Na semana passada, o Rio de Janeiro sediou a tão aguardada reunião de cúpula do Brics, um bloco que reúne 11 países em desenvolvimento em busca de cooperação econômica, política e social. Logo após o primeiro dia do evento, surgiram sinais de tumulto nas relações internacionais, com o presidente dos Estados Unidos, Donald Trump, ameaçando taxar em 10% “qualquer país que se aliar às políticas antiamericanas do Brics”. A Casa Branca informou que o republicano estava “acompanhando de perto” as discussões entre os líderes do bloco.
A proposta de tarifas e a crise nas relações Brasil-EUA
O que se pensava ser apenas uma ameaça inicial acabou se concretizando. Na última quarta-feira (9/7), um dia após o término da cúpula, Trump formalizou, por meio de uma carta endereçada ao presidente Luiz Inácio Lula da Silva (PT), a imposição de uma tarifa de 50% sobre as exportações brasileiras. Essa decisão aprofundou a crise nas relações entre os dois países e levantou discussões sobre a posição do Brasil no cenário internacional.
Brics: o que é e sua importância global
O Brics foi criado em 2001 pelo economista Jim O’Neill, do Goldman Sachs, que referia-se ao Brasil, Rússia, Índia e China como economias emergentes com grande potencial de crescimento até 2050. A formalização do grupo ocorreu em 2006 na Assembleia-Geral da Organização das Nações Unidas (ONU) e ganhou força após a crise financeira de 2008, culminando na primeira cúpula de chefes de Estado em 2009, na Rússia. A adesão da África do Sul em 2010 oficializou o acrônimo Brics, que atualmente inclui outros países como Arábia Saudita, Egito, Emirados Árabes Unidos, Etiópia, Indonésia, Irã e Rússia.

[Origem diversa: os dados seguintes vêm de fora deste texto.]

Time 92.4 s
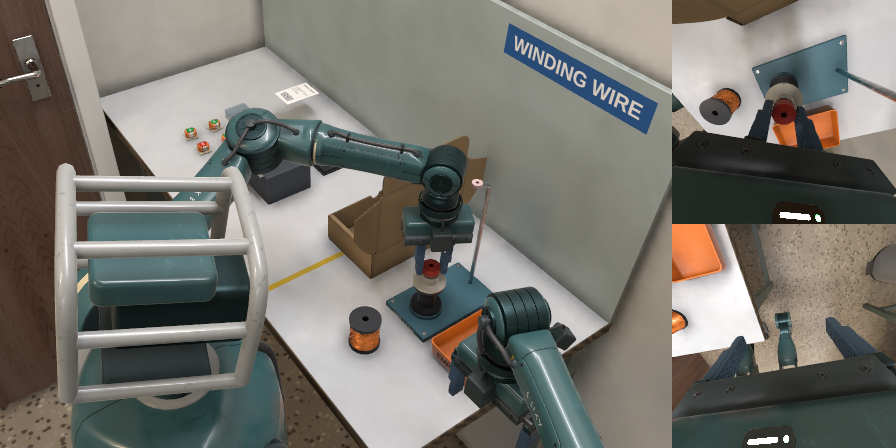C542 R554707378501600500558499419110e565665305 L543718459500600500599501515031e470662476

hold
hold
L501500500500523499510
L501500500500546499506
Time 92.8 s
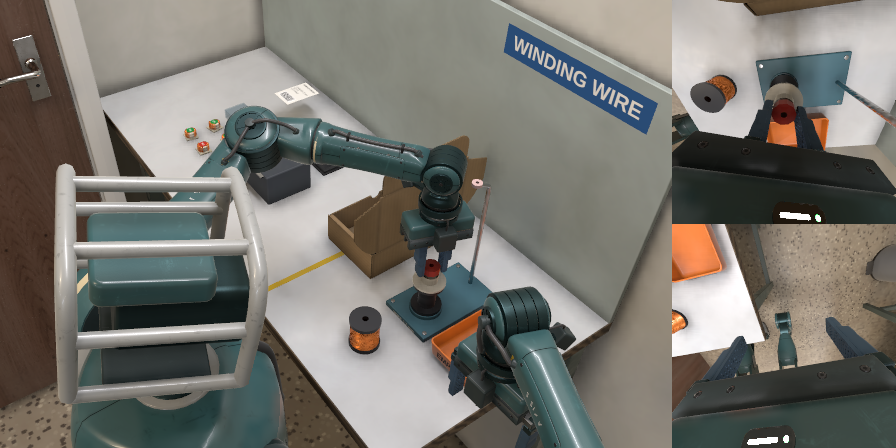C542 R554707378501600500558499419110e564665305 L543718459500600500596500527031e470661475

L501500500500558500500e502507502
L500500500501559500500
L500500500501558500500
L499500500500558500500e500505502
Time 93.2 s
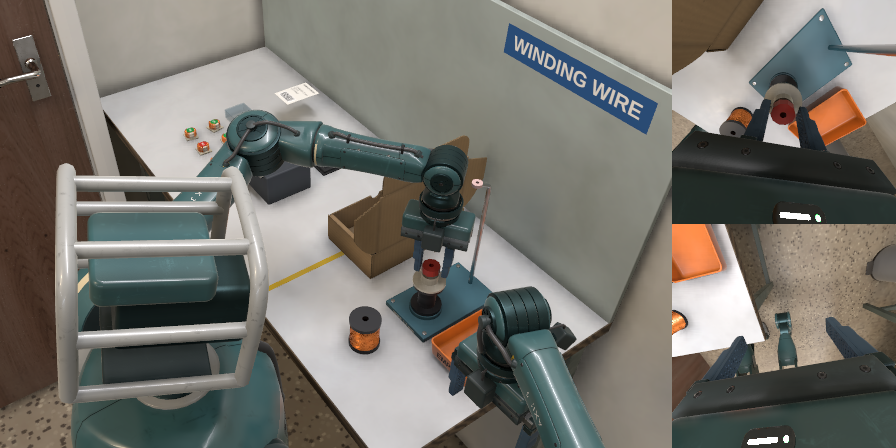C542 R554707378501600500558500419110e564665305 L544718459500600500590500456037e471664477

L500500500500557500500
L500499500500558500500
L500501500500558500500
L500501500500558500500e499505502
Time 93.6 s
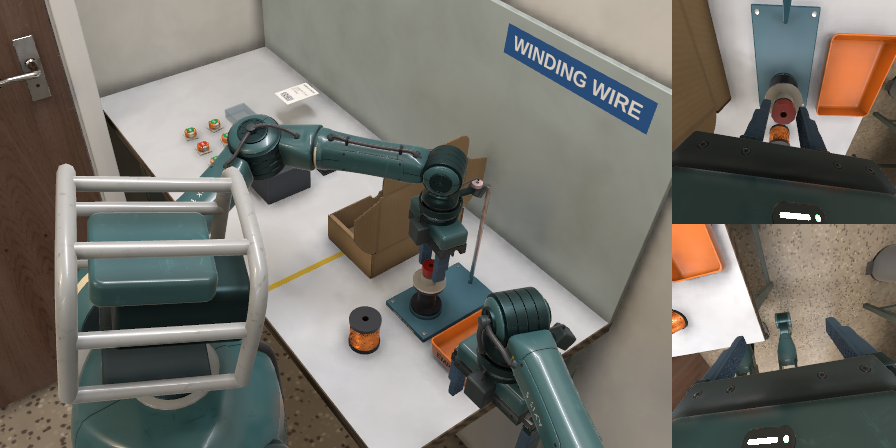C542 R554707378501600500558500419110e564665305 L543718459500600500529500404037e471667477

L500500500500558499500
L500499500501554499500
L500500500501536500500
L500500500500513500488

Com sua diversidade cultural e regional, os membros do Brics compartilham um vasto território e uma população numerosa, além de um rápido processo de industrialização. Especialistas acreditam que o protagonismo do Brasil no bloco, aliado aos apelos de Lula por mecanismos de pagamento alternativos ao uso do dólar, podem ter influenciado a ação da administração Trump.
A defesa de Lula pela redução da dependência do dólar
Durante o encerramento da cúpula do Brics, o presidente Lula defendeu a adoção de meios alternativos à moeda americana. Ele argumentou que países do bloco têm conversado sobre o uso de moedas locais no comércio internacional, uma estratégia que visa reduzir a dependência do dólar. “Eu acho que o mundo precisa encontrar um jeito de que a nossa relação comercial não precise passar pelo dólar”, enfatizou Lula em entrevista à imprensa, exemplificando situações em que acordos com países como Argentina, China e Índia poderiam ser feitos sem a necessidade da moeda americana.
“Ninguém determinou que o dólar é a moeda padrão. Em que fórum foi determinado? É importante discutir isso com muito cuidado e responsabilidade”, completou.
Sob a perspectiva de João Alfredo Lopes Nyegray, coordenador do Observatório de Negócios Internacionais da Pontifícia Universidade Católica do Paraná (PUCPR), as declarações proferidas por Lula podem ter impulsionado Trump a tomar medidas mais enérgicas contra o Brasil. “Quando Lula propõe mecanismos alternativos ao dólar em transações entre países do Sul Global, ele afeta diretamente a arquitetura de poder construída pelos EUA no pós-guerra”, afirma Nyegray.
Impacto das novas tarifas e a reação global
Luciano Muñoz, professor de Relações Internacionais do Centro Universitário de Brasília (CEUB), também destaca que as tarifas impostas por Trump refletem uma preocupação em relação à expansão do Brics e suas implicações na ordem mundial. “Essa expansão, que vem de dois anos para cá, é vista como uma resposta ao isolamento russo, especialmente no contexto da guerra da Ucrânia”. Para Muñoz, o Brics surge como uma nova plataforma que oferece ao bloco uma projeção global em um cenário onde as tensões geopolíticas ficam cada vez mais evidentes.
Com os olhos do mundo voltados para o Brasil, a cúpula do Brics não apenas promoveu um diálogo entre nações emergentes, mas também destacou as complexidades das relações internacionais contemporâneas. A resposta de Trump serve como um alerta sobre as consequências de desafios ao domínio americano e a busca por novas alianças econômicas e políticas.
Os desdobramentos ainda estão por vir, mas é evidente que a presença do Brasil no Brics está moldando uma nova narrativa no cenário global.